Olga acusa al juez Samman por su situación, “creo que él podría haber hecho algo antes de que yo no pudiera más”. Y también se anima a pensar que le hubiera hecho falta que la Comisaría de la Mujer de San Pedro hubiera estado abierta para ella, “pero la cerraron por la misma época que me detuvieron”. La misma época, mitad del año 2002, en la que Romina denuncia que fue violada por su vecino. ¿A dónde hubiera denunciado si hubiera tenido la fuerza para hacerlo? ¿En la misma comisaría donde ella soñaba que alguna vez iba ocupar, vestida de uniforme? “Yo quería ser policía –dijo Romina el último miércoles–, pero ya sé que nunca voy a poder serlo. Por esto que estuve detenida ¿no?”, se preguntó antes del final del juicio, soñando con que la detención pronto fuera pasado.
“Yo quisiera que alguien me escuche –dice Olga, desde el penal–, yo le quiero mostrar un recorte de diario que tengo de una chica de Misiones que también mató a su padre, así como yo. Porque yo pienso que también nos podría ayudar que los padres nos dieran más contención, porque, a veces, las chicas no sabemos a dónde pedir que nos ayuden.” En la visita en la que Olga habla, este jueves, su único disco de Los Redondos suena sin parar. Ella acaba de romper una de las pocas remeras que tiene para usarla de soporte para sus pinturas. Eso la calma, la música y los duendes y las hadas que dibuja y que no parecen salir de esa mano marcada por los tatuajes “tumberos” –hechos en la cárcel con elementos precarios– y por los cortes que cada tanto le permiten, al menos, salir del penal para visitar el hospital. “Ya no sé qué hacer, porque nunca me llaman del juzgado, mi abogada no me visita. Hace una semana, después de que se ahorcó una compañera –Sonia Sequeiro, de 25, quien pocos días antes había hecho otro intento de suicidio– me tragué unos vidrios para que el juez me llame. Y me llamó, pero a veces, no entiendo lo que me dicen.”
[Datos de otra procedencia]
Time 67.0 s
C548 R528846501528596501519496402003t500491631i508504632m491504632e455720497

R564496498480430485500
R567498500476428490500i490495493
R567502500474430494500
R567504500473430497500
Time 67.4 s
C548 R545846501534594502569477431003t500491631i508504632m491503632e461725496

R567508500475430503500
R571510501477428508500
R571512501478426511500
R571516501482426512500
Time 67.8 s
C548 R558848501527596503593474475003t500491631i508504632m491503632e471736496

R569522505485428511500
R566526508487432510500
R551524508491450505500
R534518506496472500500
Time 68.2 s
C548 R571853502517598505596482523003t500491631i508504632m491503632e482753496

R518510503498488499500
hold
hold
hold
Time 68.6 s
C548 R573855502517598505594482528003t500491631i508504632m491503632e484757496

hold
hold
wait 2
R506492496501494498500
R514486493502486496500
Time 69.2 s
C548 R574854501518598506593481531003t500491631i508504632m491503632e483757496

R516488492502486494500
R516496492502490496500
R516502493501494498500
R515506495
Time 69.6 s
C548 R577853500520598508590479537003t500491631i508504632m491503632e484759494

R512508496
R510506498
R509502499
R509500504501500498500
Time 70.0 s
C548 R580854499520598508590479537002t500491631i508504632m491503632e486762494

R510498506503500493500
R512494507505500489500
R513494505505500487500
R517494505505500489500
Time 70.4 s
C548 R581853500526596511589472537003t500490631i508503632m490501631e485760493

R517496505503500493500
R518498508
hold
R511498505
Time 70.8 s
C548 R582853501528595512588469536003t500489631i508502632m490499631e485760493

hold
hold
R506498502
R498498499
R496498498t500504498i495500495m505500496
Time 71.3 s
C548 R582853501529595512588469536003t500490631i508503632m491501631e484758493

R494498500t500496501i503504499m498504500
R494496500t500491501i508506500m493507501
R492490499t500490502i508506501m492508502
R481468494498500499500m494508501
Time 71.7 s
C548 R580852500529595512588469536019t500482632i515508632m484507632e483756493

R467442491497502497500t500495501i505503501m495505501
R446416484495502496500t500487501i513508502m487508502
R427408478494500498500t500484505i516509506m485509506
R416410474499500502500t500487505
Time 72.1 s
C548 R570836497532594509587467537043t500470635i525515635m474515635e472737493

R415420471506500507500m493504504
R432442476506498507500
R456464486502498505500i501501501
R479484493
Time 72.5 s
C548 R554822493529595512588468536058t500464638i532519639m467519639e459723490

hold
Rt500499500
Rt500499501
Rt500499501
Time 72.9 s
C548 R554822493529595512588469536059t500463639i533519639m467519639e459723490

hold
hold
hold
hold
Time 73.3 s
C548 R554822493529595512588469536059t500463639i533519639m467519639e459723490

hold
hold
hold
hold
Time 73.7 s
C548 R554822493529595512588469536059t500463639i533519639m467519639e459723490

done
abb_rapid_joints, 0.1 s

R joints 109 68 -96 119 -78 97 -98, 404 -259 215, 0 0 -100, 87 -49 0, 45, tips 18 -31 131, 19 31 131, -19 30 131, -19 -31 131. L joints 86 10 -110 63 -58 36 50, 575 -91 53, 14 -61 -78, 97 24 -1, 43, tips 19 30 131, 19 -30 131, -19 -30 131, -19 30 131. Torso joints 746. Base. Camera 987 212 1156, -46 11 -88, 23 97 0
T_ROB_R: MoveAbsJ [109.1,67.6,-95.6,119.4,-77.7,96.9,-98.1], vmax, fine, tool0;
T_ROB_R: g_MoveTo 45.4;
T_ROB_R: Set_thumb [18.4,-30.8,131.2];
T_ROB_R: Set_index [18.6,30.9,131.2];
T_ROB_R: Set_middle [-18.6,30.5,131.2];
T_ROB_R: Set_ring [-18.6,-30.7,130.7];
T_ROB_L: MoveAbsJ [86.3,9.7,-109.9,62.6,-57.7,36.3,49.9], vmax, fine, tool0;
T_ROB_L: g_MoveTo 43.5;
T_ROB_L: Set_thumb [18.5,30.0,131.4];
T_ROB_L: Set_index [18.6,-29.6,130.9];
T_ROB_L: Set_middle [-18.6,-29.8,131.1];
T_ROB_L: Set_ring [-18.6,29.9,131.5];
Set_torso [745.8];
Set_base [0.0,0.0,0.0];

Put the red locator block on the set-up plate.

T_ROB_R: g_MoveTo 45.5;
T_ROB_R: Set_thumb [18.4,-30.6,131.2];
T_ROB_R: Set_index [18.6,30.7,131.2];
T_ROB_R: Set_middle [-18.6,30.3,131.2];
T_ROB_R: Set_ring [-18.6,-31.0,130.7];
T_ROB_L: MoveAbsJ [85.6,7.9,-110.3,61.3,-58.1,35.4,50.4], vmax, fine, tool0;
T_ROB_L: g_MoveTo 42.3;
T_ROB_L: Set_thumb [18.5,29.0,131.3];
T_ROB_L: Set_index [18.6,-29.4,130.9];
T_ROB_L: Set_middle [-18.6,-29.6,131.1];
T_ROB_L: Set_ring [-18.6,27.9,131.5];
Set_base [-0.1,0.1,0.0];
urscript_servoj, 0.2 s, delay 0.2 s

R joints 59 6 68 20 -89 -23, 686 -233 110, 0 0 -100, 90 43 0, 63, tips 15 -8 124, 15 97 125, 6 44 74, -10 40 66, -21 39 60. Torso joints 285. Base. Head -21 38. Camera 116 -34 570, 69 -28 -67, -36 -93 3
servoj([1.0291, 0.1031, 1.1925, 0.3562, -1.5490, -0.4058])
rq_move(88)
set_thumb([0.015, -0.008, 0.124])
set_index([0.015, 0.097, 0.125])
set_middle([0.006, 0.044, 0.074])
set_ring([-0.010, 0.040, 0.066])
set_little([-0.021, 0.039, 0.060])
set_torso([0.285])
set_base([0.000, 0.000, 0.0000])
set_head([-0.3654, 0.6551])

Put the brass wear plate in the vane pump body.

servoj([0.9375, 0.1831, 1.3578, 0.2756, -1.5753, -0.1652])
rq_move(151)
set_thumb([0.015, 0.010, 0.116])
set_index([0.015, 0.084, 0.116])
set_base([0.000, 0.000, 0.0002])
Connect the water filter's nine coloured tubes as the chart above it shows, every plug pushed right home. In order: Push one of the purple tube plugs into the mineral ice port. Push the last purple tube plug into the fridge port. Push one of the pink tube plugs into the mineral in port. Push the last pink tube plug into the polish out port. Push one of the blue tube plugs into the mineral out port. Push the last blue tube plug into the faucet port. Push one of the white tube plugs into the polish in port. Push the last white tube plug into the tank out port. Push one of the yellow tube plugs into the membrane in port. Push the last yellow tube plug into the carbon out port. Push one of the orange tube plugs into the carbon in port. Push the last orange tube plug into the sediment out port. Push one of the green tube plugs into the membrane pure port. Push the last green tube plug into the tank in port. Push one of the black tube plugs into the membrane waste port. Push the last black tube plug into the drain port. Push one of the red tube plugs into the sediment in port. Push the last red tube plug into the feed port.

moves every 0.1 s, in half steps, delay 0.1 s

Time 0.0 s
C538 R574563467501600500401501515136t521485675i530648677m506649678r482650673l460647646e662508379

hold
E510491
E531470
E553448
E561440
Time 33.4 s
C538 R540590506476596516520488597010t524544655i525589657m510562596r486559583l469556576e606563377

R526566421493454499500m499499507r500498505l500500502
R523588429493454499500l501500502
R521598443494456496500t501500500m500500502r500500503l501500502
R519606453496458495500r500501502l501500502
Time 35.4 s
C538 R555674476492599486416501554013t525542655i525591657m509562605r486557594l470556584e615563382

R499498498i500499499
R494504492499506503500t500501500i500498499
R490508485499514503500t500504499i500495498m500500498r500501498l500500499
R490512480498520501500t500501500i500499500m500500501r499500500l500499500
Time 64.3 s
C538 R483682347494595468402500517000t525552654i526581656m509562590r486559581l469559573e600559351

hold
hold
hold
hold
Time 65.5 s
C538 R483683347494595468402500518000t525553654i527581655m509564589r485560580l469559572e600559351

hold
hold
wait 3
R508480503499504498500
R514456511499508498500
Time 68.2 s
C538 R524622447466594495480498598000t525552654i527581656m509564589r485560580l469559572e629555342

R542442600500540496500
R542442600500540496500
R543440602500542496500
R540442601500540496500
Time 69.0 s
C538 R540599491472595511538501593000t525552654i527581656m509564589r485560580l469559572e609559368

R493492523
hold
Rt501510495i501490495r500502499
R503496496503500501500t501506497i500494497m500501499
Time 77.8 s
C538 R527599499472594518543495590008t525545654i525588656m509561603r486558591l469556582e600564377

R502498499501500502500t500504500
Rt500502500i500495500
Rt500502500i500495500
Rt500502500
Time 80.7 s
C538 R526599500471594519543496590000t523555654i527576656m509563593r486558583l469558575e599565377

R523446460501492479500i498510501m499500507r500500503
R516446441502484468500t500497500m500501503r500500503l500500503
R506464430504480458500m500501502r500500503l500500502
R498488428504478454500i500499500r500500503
Ahora, Olga y Romina ya no comparten el pabellón. Tal vez un resto de resentimiento por lo acompañada que está la segunda, tal vez porque Olga apenas puede encontrar un sentido al sinfín de días que lleva encerrada sin que haya por delante un horizonte cierto. Romina dice que lo único que la salva cuando está muy triste es “escribir cartas, como la que las mujeres han leído, ¿usted las leyó?”, pregunta con su voz infantil. Olga también escribe, poemas a veces, palabras que quedan bajo su piel, otras tantas. Entre cicatriz y cicatriz, en su antebrazo derecho tiene tatuado un sol. “Es el que algún día tiene que salir para mí.”